The research objectives are as follows:
- (1)
Explore the water–soil matching of grain production in the NCP from the physical water–water footprint perspective.
- (2)
Calculate the reasonable range of the water–soil matching coefficient of grain in the NCP.
- (3)
Assess the impact of the elastic range of the water–soil matching coefficient on the optimization and adjustment of the crop-planting structure.
5. Conclusions
In this study, we systematically investigate the roles of physical water and water footprint in agricultural water–soil matching research in the NCP, employing geospatial analysis techniques and the water–soil matching coefficient model. From the perspectives of physical water and water footprint, we assess the water–soil matching of grain crops in the NCP, providing empirical evidence for ensuring food security. The following conclusions can be drawn:
- (1)
The natural water–soil matching in the NCP exhibited spatial misalignment. From 1949 to 2022, grain production and planting area showed an increasing trend, with average annual growth rates of 3.96% and 0.6%, respectively. Wheat yields were the highest, followed by those of corn, potato, and rice, and soybean yields were the lowest.
- (2)
The water footprint of grain in the NCP still has room for further optimization, with the total water footprint increasing at an average annual growth rate of 3.74%. The annual proportion of the total blue water footprint (57.85%) consistently exceeded that of the green water footprint (38.38%). Spatially, the water footprints displayed overlapping patterns, with higher values in the central and southern regions and lower values in the northern areas. Regions with high water footprints had a larger proportion of wheat cultivation.
- (3)
By using field trial data, the critical range of the water–soil matching coefficient under irrigation water constraints in the NCP was calculated to be between 0.534 and 0.724. Currently, regional water–soil matching coefficients far exceed this critical range, indicating that the land distribution is concentrated, agricultural water resources are scarce, and groundwater extraction intensity is high. The proportion of wheat and rice matching coefficients in the area with a high soil–water matching coefficients was also higher. The overlap between major grain-producing areas and the groundwater depletion zones was evident.

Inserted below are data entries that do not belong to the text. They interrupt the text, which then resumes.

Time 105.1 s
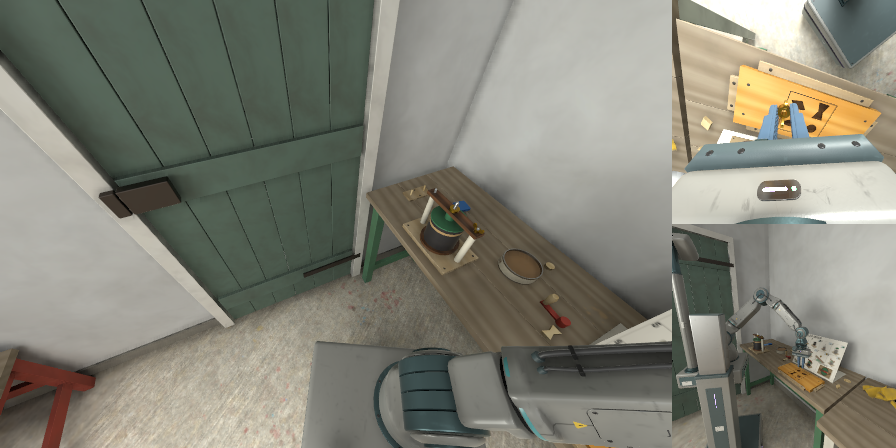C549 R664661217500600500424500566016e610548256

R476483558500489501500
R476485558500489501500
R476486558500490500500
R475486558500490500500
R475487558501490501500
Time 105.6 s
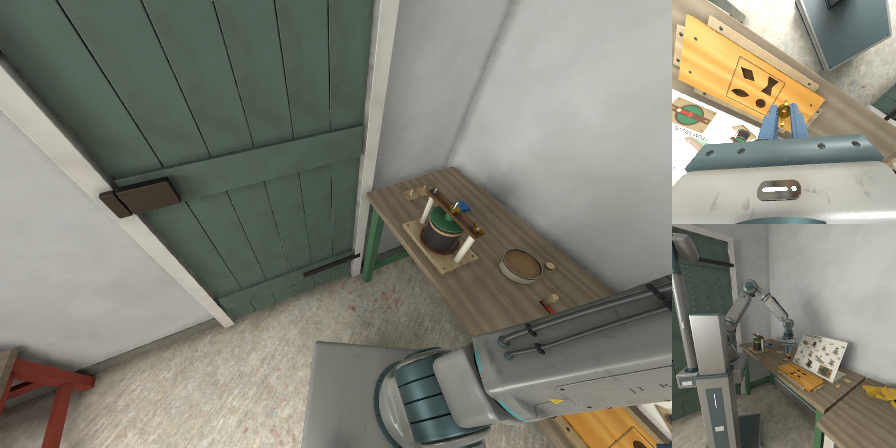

The water–soil matching coefficient is a key metric for evaluating the suitability of water–soil resources for regional agriculture. In this study, we examine the spatio-temporal variation characteristics of major food crop and cultivated land water footprints in China, as well as their matching relationships. In terms of resource efficiency, improving water–soil matching should focus on two aspects: reducing the planting area of water-intensive crops such as wheat and rice, and promoting water-saving irrigation technologies like drip irrigation. In the short term, the government should discourage planting high-value crops in high-value areas through subsidies or ecological compensation measures, and establish corresponding water–soil matching monitoring mechanisms based on the growth cycles of different crops to adjust the crop planting structure according to local conditions. In the long term, relevant government departments should establish different levels of regulation areas based on the matching coefficient. In addition, the bottom line for crop water use should be set, and farmers should be encouraged to adopt water-retaining agricultural technologies to enhance the soil’s water retention capacity.